American baseball player (1916–2008)

Dario Antonio Lodigiani (June 6, 1916 – February 10, 2008) was an American infielder in Major League Baseball who played for two different teams between 1938 and 1946. Listed at 5'8", 150 lb., he batted and threw right-handed. He was born in San Francisco, California. Lodigiani enjoyed a 17-year baseball career (1935–1954), playing parts of six seasons in the majors (1938–42, 1946) and 14 in the minor leagues (1935–40; 1947–54), losing three years while serving in the military (1943–45).

==Early life==
He played second base for Lowell High School (San Francisco), as his double play partner was shortstop Joe DiMaggio. In 1935, he graduated from Galileo High School (SF), where he was an All-Star in the baseball, basketball and football teams.

==Professional career==

At age 19, Lodigiani started his professional career with the Oakland Oaks of the Pacific Coast League (1935–37) and later joined the Williamsport Grays of the Eastern League (1938). He entered the majors in 1938 with the Philadelphia Athletics, playing for them until 1940 in one game before joining the Toronto Maple Leafs of the International League (1940). He returned to major league action with the Chicago White Sox (1941–42), and later served in the US Army Air Force during World War II (1943–45). After discharge, he rejoined the ChiSox in 1946, his last major league season.

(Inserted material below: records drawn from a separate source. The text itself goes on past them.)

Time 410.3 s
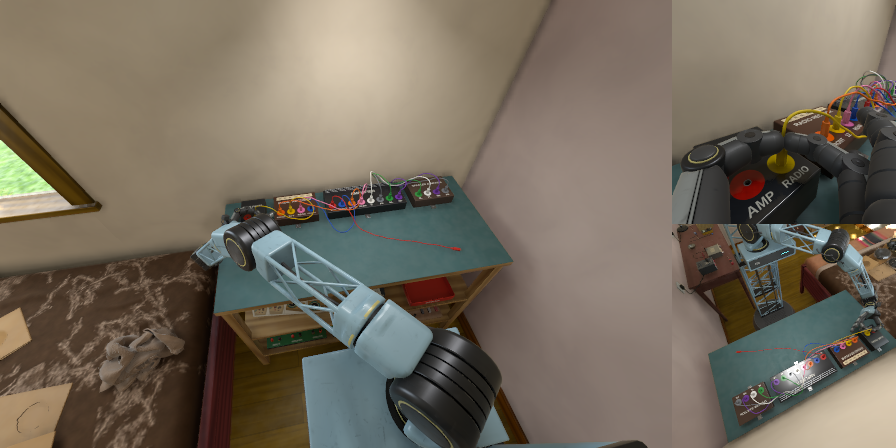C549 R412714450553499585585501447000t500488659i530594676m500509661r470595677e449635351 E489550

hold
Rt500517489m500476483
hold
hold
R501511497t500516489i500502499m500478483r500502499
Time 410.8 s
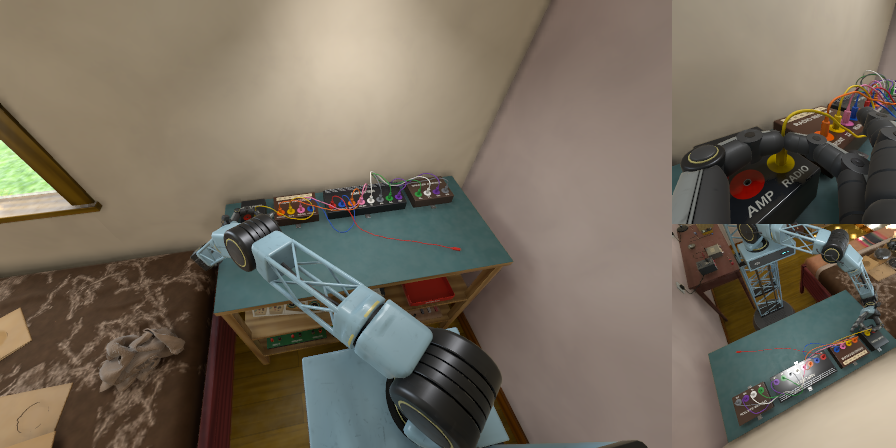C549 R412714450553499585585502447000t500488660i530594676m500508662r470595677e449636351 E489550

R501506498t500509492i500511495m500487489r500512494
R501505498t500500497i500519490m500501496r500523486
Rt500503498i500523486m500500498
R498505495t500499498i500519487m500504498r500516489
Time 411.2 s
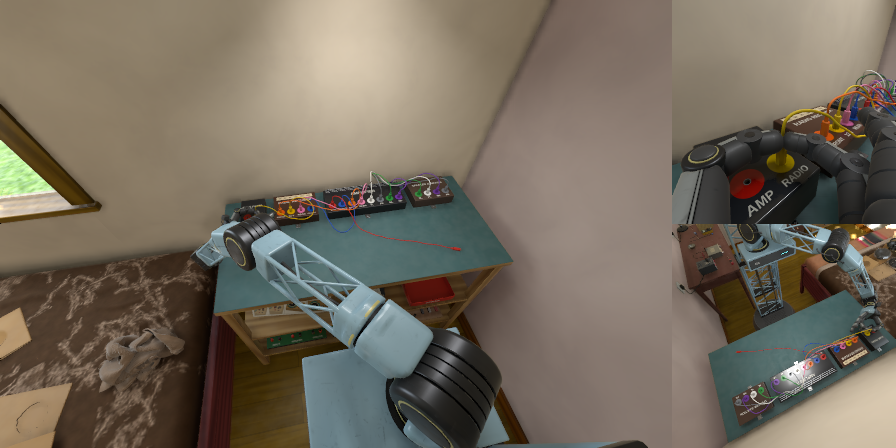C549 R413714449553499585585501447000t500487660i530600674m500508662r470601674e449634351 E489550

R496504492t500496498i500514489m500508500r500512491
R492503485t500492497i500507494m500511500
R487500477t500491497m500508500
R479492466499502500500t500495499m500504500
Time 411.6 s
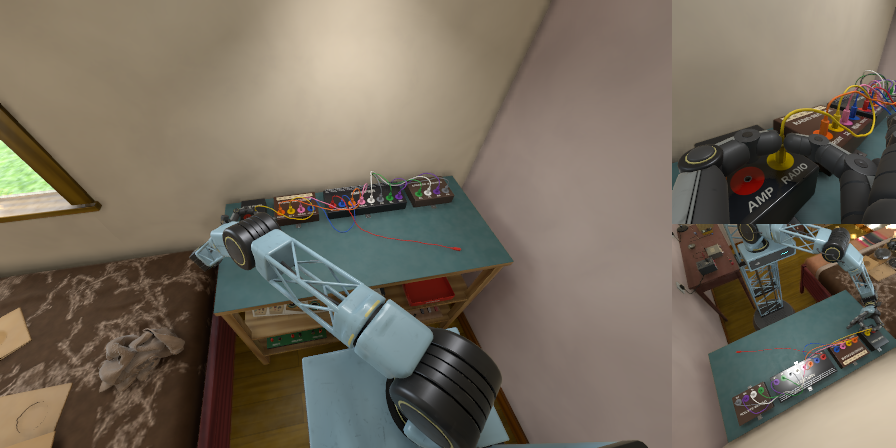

In his rookie season with Philadelphia, Lodigiani posted a .280 batting average with six home runs and 44 RBI in 93 games. The next year he recorded career-highs in games (121), hits (102), runs (46), doubles (22), and matched his numbers in home runs and RBI while hitting .260.

In a six-season career, Lodigiani was a .260 hitter (355–for–1364) with 16 home runs and 156 RBI in 405 games, including 142 runs, 71 doubles, seven triples, 12 stolen bases, and a .338 on-base percentage. A disciplined hitter, he posted a solid 1.64 walk-to-strikeout ratio (141–to–86). On the field, he appeared in 275 games as a third baseman and 115 at second. He had an overall total of .948 fielding percentage (82 errors in 1582 chances).

Lodigiani returned to the Pacific Coast League with the Oakland Oaks (1947–49) and San Francisco Seals (1949–51). After that, he played and managed in the Western International League for Yakima (1952–53), and played with the Ventura Oilers (1953) and Channel Cities Oilers (1954) of the California League. Over 14 minor league seasons, he hit a .301 average with 74 home runs and 589 RBI. His best minor league season was with the 1937 Oaks, when he hit .327 with 35 doubles, 18 home runs and 84 RBI.

==Later life==
Following his playing career, Lodigiani scouted for the Chicago White Sox, discovering or signing players such as Dave Frost, Rusty Kuntz, Jack McDowell, Rich Morales and Ken Williams. He also coached for the Cleveland Indians and Kansas City Athletics, and eventually gained induction to the Pacific Coast League Hall of Fame in 2006.

==Death==
Lodigiani died in Napa, California on February 10, 2008.